Nach der Mittagspause fand der letzte Vortrag der Summer School statt. Prof. Dr. Anna Kollenberg, Trainerin und Beraterin in den Bereichen Wissenschaftskommunikation, wissenschaftliches Arbeiten und analytisches Denken, sprach über interdisziplinäre Zusammenarbeit. Sie erläuterte zunächst zentrale Konzepte wie Inter-, Trans-, Cross- und Multidisziplinarität und stellte anschließend Strategien für eine effektive Kommunikation vor. Dabei hob sie insbesondere Storytelling als Methode hervor, um gemeinsames Verständnis und Austausch zu fördern.

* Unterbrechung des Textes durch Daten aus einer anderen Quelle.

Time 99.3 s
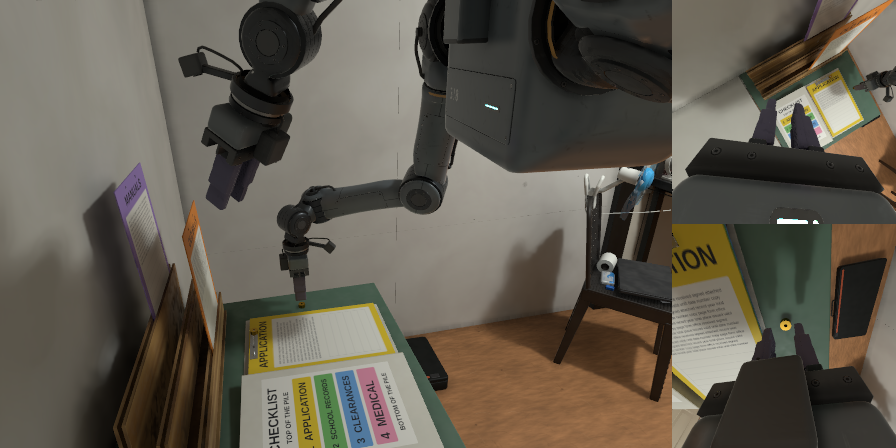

Zum Abschluss hatten die Teilnehmenden im Rahmen einer interaktiven Reflexionsrunde die Gelegenheit, zu diskutieren, wie sich die im Laufe der Summer School gewonnenen Erkenntnisse auf die eigenen Projekte anwenden lassen. Dabei wurde kritisch reflektiert, wo Potenzial für geschlechts- und genderspezifische Forschung besteht, in welchen Bereichen diese Perspektiven stärker berücksichtigt werden sollten und wo bereits gute Beispiele existieren.
Die Fraunhofer CIMD Summer School erwies sich insgesamt als eine erfolgreiche Fortsetzung der Bestrebungen des Forschungsclusters, Nachwuchsforschende zu fördern. Sie bot Raum für interdisziplinären Austausch und Vernetzung über Projekt- und Institutionsgrenzen hinweg. Das Forschungscluster bedankt sich herzlich beim BMFTR für die Förderung dieser Summer School, bei allen Referentinnen und Referenten für die spannenden Impulse sowie den Teilnehmenden für ihre vielfältigen Projekteinblicke und aktive Beteiligung.